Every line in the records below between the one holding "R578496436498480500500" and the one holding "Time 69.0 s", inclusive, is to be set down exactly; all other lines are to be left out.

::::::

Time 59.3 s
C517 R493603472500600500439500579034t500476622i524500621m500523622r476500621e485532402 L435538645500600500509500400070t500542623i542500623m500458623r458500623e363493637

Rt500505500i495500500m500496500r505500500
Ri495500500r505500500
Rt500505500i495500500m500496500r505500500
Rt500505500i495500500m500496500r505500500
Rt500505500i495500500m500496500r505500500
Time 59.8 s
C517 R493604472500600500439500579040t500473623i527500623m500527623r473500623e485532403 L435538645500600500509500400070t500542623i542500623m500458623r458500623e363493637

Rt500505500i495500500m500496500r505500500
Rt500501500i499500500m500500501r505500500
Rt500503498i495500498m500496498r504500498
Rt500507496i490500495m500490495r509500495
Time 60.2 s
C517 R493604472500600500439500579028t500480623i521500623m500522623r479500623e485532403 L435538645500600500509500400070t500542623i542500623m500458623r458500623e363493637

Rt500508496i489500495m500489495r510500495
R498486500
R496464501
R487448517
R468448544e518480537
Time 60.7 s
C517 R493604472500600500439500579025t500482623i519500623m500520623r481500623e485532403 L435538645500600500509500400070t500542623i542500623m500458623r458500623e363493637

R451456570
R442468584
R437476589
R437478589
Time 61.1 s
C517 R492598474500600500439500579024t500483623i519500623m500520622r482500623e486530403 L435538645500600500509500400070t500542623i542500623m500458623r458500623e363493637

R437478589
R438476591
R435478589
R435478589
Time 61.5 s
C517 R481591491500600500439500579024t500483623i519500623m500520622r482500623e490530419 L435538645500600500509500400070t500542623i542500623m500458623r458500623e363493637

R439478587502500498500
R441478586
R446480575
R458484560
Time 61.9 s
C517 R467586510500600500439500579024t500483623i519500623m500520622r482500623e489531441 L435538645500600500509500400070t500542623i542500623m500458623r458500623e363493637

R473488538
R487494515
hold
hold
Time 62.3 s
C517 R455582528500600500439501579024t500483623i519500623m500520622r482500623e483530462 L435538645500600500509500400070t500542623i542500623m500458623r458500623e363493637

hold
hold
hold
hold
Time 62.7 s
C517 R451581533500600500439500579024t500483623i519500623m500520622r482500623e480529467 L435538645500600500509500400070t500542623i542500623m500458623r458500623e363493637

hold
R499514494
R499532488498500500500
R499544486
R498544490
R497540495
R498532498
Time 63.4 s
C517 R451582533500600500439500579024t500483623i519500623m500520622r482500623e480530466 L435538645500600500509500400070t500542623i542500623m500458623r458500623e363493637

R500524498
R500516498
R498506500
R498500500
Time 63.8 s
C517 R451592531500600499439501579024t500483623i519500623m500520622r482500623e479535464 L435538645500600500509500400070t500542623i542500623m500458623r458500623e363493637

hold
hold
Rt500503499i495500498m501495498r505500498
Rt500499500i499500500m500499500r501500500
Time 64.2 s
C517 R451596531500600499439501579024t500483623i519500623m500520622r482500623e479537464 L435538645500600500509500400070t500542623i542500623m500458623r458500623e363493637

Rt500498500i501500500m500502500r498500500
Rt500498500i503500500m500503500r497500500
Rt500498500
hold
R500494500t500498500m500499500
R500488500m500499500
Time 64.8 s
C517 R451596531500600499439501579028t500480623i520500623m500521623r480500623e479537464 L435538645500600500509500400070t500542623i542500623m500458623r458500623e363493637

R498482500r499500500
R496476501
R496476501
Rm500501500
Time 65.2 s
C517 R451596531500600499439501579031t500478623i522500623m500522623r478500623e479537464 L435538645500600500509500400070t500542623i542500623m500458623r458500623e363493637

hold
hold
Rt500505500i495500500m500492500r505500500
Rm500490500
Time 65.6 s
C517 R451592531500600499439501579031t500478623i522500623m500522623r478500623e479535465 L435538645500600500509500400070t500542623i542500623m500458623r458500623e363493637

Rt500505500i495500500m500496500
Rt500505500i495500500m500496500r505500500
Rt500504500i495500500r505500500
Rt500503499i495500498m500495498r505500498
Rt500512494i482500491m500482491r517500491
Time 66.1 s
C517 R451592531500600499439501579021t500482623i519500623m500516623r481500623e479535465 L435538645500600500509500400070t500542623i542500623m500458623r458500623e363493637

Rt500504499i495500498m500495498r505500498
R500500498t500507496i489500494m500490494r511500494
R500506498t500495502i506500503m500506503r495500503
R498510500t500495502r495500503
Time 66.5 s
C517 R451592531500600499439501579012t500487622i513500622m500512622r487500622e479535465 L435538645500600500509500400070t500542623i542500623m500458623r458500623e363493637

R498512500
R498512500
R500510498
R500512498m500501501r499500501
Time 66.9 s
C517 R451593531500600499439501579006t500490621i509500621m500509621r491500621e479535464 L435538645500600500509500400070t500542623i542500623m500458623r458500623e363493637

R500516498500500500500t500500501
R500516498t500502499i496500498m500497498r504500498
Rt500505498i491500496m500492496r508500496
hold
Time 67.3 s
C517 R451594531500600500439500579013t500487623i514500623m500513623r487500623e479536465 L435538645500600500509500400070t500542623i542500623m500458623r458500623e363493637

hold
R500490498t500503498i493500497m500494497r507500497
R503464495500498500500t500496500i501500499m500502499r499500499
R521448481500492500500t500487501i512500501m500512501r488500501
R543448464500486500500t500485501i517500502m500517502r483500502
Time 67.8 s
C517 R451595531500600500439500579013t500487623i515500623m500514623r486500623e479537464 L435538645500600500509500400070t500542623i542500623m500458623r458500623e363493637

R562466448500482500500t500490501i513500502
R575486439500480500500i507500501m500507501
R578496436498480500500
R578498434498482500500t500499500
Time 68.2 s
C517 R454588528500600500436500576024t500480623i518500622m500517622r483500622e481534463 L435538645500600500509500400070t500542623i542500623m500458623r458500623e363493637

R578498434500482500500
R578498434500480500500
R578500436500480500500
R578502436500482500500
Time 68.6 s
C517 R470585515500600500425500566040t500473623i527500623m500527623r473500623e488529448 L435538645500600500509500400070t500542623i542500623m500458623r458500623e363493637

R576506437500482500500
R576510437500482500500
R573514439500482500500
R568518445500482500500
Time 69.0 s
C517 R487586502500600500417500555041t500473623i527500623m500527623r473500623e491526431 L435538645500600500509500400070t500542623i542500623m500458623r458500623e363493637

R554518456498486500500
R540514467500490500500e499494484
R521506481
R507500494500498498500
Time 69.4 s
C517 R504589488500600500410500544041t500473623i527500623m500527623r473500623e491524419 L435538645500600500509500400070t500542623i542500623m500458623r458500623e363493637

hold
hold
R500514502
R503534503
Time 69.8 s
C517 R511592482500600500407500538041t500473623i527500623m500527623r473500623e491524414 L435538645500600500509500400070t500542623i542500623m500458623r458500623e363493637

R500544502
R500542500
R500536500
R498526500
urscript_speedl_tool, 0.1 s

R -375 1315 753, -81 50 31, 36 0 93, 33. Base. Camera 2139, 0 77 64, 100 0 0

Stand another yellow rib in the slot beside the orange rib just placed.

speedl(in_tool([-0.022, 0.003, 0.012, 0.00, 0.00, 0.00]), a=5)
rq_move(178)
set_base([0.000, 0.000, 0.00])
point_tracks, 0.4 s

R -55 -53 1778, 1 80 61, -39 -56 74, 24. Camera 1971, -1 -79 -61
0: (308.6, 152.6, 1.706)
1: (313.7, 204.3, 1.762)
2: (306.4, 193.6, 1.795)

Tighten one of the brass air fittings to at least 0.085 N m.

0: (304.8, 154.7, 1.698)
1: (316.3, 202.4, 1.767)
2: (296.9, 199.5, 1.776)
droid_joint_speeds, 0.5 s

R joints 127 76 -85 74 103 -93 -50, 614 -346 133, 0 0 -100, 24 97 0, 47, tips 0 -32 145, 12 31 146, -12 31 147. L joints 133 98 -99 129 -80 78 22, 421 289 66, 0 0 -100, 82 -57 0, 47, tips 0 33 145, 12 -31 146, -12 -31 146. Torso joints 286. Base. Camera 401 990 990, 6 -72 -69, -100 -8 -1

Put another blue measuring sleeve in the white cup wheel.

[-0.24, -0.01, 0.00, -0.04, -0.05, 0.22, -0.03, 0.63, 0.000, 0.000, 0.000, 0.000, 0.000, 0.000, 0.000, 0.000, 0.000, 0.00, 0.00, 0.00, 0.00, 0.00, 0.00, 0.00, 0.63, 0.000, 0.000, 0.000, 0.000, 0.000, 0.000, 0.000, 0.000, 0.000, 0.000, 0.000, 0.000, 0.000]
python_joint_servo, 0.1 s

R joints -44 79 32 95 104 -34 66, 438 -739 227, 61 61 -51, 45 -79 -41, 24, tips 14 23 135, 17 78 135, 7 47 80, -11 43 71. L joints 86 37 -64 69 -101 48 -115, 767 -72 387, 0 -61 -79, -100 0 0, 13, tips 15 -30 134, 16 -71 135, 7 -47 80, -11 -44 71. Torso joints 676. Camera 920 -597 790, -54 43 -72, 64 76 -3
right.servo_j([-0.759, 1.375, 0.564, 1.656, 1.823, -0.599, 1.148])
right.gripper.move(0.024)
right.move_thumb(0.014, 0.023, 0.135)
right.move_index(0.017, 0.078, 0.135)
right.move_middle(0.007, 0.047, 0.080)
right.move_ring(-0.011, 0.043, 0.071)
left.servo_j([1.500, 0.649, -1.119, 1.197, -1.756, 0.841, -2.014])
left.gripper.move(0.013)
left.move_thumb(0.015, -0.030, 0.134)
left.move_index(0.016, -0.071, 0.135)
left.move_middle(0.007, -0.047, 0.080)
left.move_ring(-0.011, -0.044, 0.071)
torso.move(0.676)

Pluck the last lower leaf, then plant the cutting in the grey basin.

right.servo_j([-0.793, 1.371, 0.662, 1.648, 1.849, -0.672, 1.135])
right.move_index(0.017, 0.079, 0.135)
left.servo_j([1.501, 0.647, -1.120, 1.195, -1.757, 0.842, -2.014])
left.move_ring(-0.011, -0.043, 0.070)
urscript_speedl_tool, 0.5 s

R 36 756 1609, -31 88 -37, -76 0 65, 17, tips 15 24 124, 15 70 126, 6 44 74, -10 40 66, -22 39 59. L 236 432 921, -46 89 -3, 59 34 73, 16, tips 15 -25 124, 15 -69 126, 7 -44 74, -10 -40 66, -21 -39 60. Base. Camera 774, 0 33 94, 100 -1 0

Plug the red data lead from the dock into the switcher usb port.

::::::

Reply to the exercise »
R578496436498480500500
R578498434498482500500t500499500
Time 68.2 s
C517 R454588528500600500436500576024t500480623i518500622m500517622r483500622e481534463 L435538645500600500509500400070t500542623i542500623m500458623r458500623e363493637

R578498434500482500500
R578498434500480500500
R578500436500480500500
R578502436500482500500
Time 68.6 s
C517 R470585515500600500425500566040t500473623i527500623m500527623r473500623e488529448 L435538645500600500509500400070t500542623i542500623m500458623r458500623e363493637

R576506437500482500500
R576510437500482500500
R573514439500482500500
R568518445500482500500
Time 69.0 s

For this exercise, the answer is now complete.